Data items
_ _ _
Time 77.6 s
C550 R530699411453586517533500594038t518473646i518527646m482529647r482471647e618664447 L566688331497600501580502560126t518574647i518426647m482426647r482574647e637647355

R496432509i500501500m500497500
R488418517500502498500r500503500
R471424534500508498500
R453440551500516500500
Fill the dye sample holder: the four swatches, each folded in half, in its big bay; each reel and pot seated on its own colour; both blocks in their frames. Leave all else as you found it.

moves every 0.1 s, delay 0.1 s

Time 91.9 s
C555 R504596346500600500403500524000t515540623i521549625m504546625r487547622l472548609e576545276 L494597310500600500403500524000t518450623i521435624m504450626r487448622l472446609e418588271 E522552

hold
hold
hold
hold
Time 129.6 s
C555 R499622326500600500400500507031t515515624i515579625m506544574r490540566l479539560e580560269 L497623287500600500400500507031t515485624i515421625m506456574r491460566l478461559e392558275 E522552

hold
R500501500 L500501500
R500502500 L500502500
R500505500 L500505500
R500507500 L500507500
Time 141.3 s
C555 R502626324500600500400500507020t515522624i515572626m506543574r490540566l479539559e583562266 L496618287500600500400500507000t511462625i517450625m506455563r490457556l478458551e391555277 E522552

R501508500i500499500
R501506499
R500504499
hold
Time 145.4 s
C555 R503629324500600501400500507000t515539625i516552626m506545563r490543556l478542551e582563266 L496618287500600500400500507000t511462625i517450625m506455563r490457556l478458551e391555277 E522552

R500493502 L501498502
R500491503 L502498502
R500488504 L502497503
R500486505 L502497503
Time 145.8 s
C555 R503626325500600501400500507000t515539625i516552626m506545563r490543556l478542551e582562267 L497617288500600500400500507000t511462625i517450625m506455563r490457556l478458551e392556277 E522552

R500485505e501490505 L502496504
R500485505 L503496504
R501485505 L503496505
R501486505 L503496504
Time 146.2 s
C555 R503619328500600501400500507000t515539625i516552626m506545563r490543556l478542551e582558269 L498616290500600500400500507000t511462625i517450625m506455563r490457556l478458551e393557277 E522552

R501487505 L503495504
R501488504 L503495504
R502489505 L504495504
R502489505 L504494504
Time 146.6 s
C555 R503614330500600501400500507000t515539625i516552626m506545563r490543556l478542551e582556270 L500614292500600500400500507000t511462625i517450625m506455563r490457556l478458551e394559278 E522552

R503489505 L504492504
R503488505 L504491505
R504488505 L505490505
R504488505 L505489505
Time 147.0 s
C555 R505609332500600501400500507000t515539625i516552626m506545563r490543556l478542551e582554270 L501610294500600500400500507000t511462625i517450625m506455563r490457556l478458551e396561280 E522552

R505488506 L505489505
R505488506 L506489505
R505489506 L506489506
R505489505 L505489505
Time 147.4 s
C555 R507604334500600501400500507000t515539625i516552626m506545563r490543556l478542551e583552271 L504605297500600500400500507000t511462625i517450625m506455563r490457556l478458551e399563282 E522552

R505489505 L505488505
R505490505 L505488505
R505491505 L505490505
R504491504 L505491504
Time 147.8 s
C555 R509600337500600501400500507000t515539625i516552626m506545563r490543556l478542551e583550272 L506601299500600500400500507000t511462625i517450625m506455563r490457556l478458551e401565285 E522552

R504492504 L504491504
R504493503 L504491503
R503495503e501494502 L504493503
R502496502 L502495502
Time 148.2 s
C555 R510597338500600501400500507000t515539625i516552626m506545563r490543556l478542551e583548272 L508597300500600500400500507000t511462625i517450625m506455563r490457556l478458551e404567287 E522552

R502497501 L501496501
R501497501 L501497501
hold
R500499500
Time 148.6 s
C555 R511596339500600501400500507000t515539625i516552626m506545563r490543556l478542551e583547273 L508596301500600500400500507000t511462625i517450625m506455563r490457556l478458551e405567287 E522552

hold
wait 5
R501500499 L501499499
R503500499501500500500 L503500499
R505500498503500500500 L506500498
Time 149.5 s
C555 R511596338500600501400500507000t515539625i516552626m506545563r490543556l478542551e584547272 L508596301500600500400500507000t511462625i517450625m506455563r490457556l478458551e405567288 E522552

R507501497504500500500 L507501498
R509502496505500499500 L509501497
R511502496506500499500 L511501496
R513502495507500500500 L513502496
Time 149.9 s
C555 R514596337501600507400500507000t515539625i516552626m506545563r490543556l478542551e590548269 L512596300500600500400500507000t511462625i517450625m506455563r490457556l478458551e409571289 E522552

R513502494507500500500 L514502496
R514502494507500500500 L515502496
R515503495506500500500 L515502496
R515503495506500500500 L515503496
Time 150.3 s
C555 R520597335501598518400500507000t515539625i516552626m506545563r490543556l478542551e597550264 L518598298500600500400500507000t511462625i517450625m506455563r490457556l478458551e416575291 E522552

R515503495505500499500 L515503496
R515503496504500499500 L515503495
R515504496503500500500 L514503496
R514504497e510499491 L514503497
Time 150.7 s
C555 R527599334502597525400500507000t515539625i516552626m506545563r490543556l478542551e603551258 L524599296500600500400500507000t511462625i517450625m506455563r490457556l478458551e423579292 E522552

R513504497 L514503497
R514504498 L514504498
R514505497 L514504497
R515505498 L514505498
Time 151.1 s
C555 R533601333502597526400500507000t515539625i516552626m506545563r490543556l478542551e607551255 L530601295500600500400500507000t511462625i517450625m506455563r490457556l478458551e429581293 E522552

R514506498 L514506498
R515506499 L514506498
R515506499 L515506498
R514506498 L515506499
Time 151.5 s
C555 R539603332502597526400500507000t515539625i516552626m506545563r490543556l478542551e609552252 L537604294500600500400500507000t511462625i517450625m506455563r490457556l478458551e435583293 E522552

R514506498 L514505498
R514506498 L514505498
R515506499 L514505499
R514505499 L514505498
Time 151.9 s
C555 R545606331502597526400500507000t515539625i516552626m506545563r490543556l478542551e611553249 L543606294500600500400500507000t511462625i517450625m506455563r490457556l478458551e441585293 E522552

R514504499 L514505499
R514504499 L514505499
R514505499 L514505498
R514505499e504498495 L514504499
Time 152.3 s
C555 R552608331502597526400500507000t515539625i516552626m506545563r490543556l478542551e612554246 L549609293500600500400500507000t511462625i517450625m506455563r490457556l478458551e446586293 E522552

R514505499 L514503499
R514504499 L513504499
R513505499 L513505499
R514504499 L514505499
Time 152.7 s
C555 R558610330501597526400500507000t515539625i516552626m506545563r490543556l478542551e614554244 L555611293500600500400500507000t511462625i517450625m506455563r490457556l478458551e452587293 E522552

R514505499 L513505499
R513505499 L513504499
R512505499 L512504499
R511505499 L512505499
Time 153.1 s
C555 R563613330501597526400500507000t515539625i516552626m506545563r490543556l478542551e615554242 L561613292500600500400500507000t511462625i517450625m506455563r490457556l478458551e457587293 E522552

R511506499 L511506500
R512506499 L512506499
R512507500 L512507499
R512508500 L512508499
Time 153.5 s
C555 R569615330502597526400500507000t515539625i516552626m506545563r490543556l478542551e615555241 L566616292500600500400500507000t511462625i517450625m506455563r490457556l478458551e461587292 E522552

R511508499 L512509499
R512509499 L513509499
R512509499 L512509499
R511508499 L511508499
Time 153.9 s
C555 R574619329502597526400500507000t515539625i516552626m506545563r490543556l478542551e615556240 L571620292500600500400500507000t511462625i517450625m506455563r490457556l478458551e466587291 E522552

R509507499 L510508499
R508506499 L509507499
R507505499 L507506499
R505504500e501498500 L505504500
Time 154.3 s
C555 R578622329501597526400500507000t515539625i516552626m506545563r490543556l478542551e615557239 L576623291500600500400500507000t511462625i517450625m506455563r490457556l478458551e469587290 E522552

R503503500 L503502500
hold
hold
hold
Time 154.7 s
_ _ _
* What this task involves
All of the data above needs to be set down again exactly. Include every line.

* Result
Time 77.6 s
C550 R530699411453586517533500594038t518473646i518527646m482529647r482471647e618664447 L566688331497600501580502560126t518574647i518426647m482426647r482574647e637647355

R496432509i500501500m500497500
R488418517500502498500r500503500
R471424534500508498500
R453440551500516500500
Fill the dye sample holder: the four swatches, each folded in half, in its big bay; each reel and pot seated on its own colour; both blocks in their frames. Leave all else as you found it.

moves every 0.1 s, delay 0.1 s

Time 91.9 s
C555 R504596346500600500403500524000t515540623i521549625m504546625r487547622l472548609e576545276 L494597310500600500403500524000t518450623i521435624m504450626r487448622l472446609e418588271 E522552

hold
hold
hold
hold
Time 129.6 s
C555 R499622326500600500400500507031t515515624i515579625m506544574r490540566l479539560e580560269 L497623287500600500400500507031t515485624i515421625m506456574r491460566l478461559e392558275 E522552

hold
R500501500 L500501500
R500502500 L500502500
R500505500 L500505500
R500507500 L500507500
Time 141.3 s
C555 R502626324500600500400500507020t515522624i515572626m506543574r490540566l479539559e583562266 L496618287500600500400500507000t511462625i517450625m506455563r490457556l478458551e391555277 E522552

R501508500i500499500
R501506499
R500504499
hold
Time 145.4 s
C555 R503629324500600501400500507000t515539625i516552626m506545563r490543556l478542551e582563266 L496618287500600500400500507000t511462625i517450625m506455563r490457556l478458551e391555277 E522552

R500493502 L501498502
R500491503 L502498502
R500488504 L502497503
R500486505 L502497503
Time 145.8 s
C555 R503626325500600501400500507000t515539625i516552626m506545563r490543556l478542551e582562267 L497617288500600500400500507000t511462625i517450625m506455563r490457556l478458551e392556277 E522552

R500485505e501490505 L502496504
R500485505 L503496504
R501485505 L503496505
R501486505 L503496504
Time 146.2 s
C555 R503619328500600501400500507000t515539625i516552626m506545563r490543556l478542551e582558269 L498616290500600500400500507000t511462625i517450625m506455563r490457556l478458551e393557277 E522552

R501487505 L503495504
R501488504 L503495504
R502489505 L504495504
R502489505 L504494504
Time 146.6 s
C555 R503614330500600501400500507000t515539625i516552626m506545563r490543556l478542551e582556270 L500614292500600500400500507000t511462625i517450625m506455563r490457556l478458551e394559278 E522552

R503489505 L504492504
R503488505 L504491505
R504488505 L505490505
R504488505 L505489505
Time 147.0 s
C555 R505609332500600501400500507000t515539625i516552626m506545563r490543556l478542551e582554270 L501610294500600500400500507000t511462625i517450625m506455563r490457556l478458551e396561280 E522552

R505488506 L505489505
R505488506 L506489505
R505489506 L506489506
R505489505 L505489505
Time 147.4 s
C555 R507604334500600501400500507000t515539625i516552626m506545563r490543556l478542551e583552271 L504605297500600500400500507000t511462625i517450625m506455563r490457556l478458551e399563282 E522552

R505489505 L505488505
R505490505 L505488505
R505491505 L505490505
R504491504 L505491504
Time 147.8 s
C555 R509600337500600501400500507000t515539625i516552626m506545563r490543556l478542551e583550272 L506601299500600500400500507000t511462625i517450625m506455563r490457556l478458551e401565285 E522552

R504492504 L504491504
R504493503 L504491503
R503495503e501494502 L504493503
R502496502 L502495502
Time 148.2 s
C555 R510597338500600501400500507000t515539625i516552626m506545563r490543556l478542551e583548272 L508597300500600500400500507000t511462625i517450625m506455563r490457556l478458551e404567287 E522552

R502497501 L501496501
R501497501 L501497501
hold
R500499500
Time 148.6 s
C555 R511596339500600501400500507000t515539625i516552626m506545563r490543556l478542551e583547273 L508596301500600500400500507000t511462625i517450625m506455563r490457556l478458551e405567287 E522552

hold
wait 5
R501500499 L501499499
R503500499501500500500 L503500499
R505500498503500500500 L506500498
Time 149.5 s
C555 R511596338500600501400500507000t515539625i516552626m506545563r490543556l478542551e584547272 L508596301500600500400500507000t511462625i517450625m506455563r490457556l478458551e405567288 E522552

R507501497504500500500 L507501498
R509502496505500499500 L509501497
R511502496506500499500 L511501496
R513502495507500500500 L513502496
Time 149.9 s
C555 R514596337501600507400500507000t515539625i516552626m506545563r490543556l478542551e590548269 L512596300500600500400500507000t511462625i517450625m506455563r490457556l478458551e409571289 E522552

R513502494507500500500 L514502496
R514502494507500500500 L515502496
R515503495506500500500 L515502496
R515503495506500500500 L515503496
Time 150.3 s
C555 R520597335501598518400500507000t515539625i516552626m506545563r490543556l478542551e597550264 L518598298500600500400500507000t511462625i517450625m506455563r490457556l478458551e416575291 E522552

R515503495505500499500 L515503496
R515503496504500499500 L515503495
R515504496503500500500 L514503496
R514504497e510499491 L514503497
Time 150.7 s
C555 R527599334502597525400500507000t515539625i516552626m506545563r490543556l478542551e603551258 L524599296500600500400500507000t511462625i517450625m506455563r490457556l478458551e423579292 E522552

R513504497 L514503497
R514504498 L514504498
R514505497 L514504497
R515505498 L514505498
Time 151.1 s
C555 R533601333502597526400500507000t515539625i516552626m506545563r490543556l478542551e607551255 L530601295500600500400500507000t511462625i517450625m506455563r490457556l478458551e429581293 E522552

R514506498 L514506498
R515506499 L514506498
R515506499 L515506498
R514506498 L515506499
Time 151.5 s
C555 R539603332502597526400500507000t515539625i516552626m506545563r490543556l478542551e609552252 L537604294500600500400500507000t511462625i517450625m506455563r490457556l478458551e435583293 E522552

R514506498 L514505498
R514506498 L514505498
R515506499 L514505499
R514505499 L514505498
Time 151.9 s
C555 R545606331502597526400500507000t515539625i516552626m506545563r490543556l478542551e611553249 L543606294500600500400500507000t511462625i517450625m506455563r490457556l478458551e441585293 E522552

R514504499 L514505499
R514504499 L514505499
R514505499 L514505498
R514505499e504498495 L514504499
Time 152.3 s
C555 R552608331502597526400500507000t515539625i516552626m506545563r490543556l478542551e612554246 L549609293500600500400500507000t511462625i517450625m506455563r490457556l478458551e446586293 E522552

R514505499 L514503499
R514504499 L513504499
R513505499 L513505499
R514504499 L514505499
Time 152.7 s
C555 R558610330501597526400500507000t515539625i516552626m506545563r490543556l478542551e614554244 L555611293500600500400500507000t511462625i517450625m506455563r490457556l478458551e452587293 E522552

R514505499 L513505499
R513505499 L513504499
R512505499 L512504499
R511505499 L512505499
Time 153.1 s
C555 R563613330501597526400500507000t515539625i516552626m506545563r490543556l478542551e615554242 L561613292500600500400500507000t511462625i517450625m506455563r490457556l478458551e457587293 E522552

R511506499 L511506500
R512506499 L512506499
R512507500 L512507499
R512508500 L512508499
Time 153.5 s
C555 R569615330502597526400500507000t515539625i516552626m506545563r490543556l478542551e615555241 L566616292500600500400500507000t511462625i517450625m506455563r490457556l478458551e461587292 E522552

R511508499 L512509499
R512509499 L513509499
R512509499 L512509499
R511508499 L511508499
Time 153.9 s
C555 R574619329502597526400500507000t515539625i516552626m506545563r490543556l478542551e615556240 L571620292500600500400500507000t511462625i517450625m506455563r490457556l478458551e466587291 E522552

R509507499 L510508499
R508506499 L509507499
R507505499 L507506499
R505504500e501498500 L505504500
Time 154.3 s
C555 R578622329501597526400500507000t515539625i516552626m506545563r490543556l478542551e615557239 L576623291500600500400500507000t511462625i517450625m506455563r490457556l478458551e469587290 E522552

R503503500 L503502500
hold
hold
hold
Time 154.7 s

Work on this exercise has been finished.